Three stories high and 800 feet below the sea, the main tunnel was designed to serve the Shinkansen, Japan's high-speed bullet train. Unfortunately, the cost of extending the Shinkansen service through the new tunnel proved to be too expensive. In fact, air travel today between Honshu and Hokkaido is quicker and almost as cheap as rail travel through the tunnel. Despite its limited use, the Seikan Tunnel remains one of the greatest engineering feats of the 20th century.

The Structure

Currently, only narrow gauge track is laid through the twin tunnels, but the Hokkaidō Shinkansen project (which started construction in 2005) will include laying dual-gauge track and linking the tunnel into the Shinkansen network, so Shinkansen trains can traverse the tunnel to Hakodate (scheduled for 2015) and eventually Sapporo. The tunnel has 52 km of continuous welded rail.

Two stations are located within the tunnel: Tappi-Kaitei Station and Yoshioka-Kaitei Station. The stations serve as emergency escape points. In the event of a fire or other disaster, both stations provide the equivalent safety of a much shorter tunnel. The effectiveness of the escape shafts located at the emergency stations is enhanced by: exhaust fans to extract smoke; television cameras to route passengers to safety; thermal (infrared) fire alarm systems; and water spray nozzles.
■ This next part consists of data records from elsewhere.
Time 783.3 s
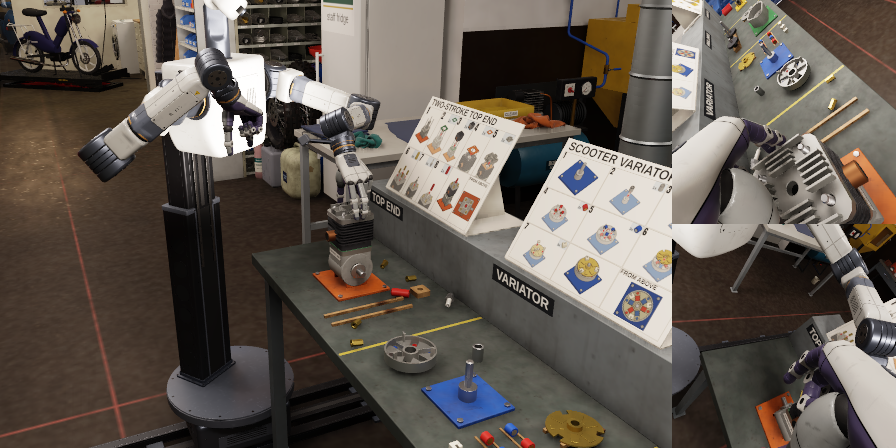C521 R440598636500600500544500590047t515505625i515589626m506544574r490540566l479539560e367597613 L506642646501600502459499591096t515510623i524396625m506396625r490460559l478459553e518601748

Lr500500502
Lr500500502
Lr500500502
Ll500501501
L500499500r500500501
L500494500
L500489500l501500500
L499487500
Previously, both the stations contained museums detailing the history and function of the tunnel, and could be visited on special sightseeing tours. Now only Tappi-Kaitei remains as a museum, Yoshioka-Kaitei was demolished on March 16, 2006 to make way for Hokkaidō Shinkansen preparations.

The two stations were also the first train stations in the world built under the sea.

Some Facts
  • More than 2,800 tons of explosives were used in the construction of the tunnel.
  • One hundred sixty-eight thousand tons of steel was used in the construction of the tunnel. That's enough steel to build four Petronas Towers!
  • The railway track runs 787 feet below the surface of the sea, making it the deepest railway line in the world.
  • During construction in 1976, tunnel workers hit a patch of soft rock with disastrous results. Water gushed into the tunnel at a whopping rate of 80 tons per minute. It took more than two months to control the flood. Luckily, no lives were lost.